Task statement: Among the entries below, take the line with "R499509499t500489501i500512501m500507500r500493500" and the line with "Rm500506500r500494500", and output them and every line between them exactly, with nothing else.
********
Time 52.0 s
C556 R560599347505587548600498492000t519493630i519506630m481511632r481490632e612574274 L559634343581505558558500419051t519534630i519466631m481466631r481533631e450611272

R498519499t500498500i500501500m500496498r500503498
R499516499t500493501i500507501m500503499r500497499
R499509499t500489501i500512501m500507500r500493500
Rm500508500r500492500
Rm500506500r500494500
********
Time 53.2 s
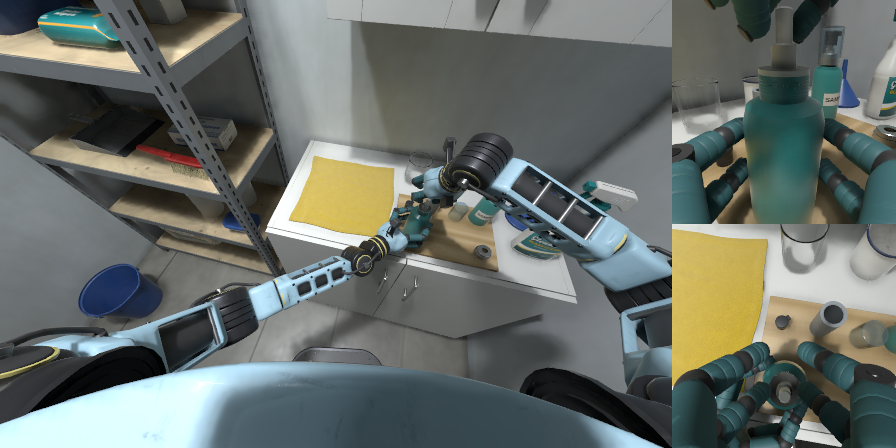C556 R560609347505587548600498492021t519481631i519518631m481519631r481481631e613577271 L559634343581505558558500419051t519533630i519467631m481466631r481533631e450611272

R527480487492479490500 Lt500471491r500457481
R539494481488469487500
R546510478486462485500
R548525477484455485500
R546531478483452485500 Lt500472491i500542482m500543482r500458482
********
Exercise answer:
R499509499t500489501i500512501m500507500r500493500
Rm500508500r500492500
Rm500506500r500494500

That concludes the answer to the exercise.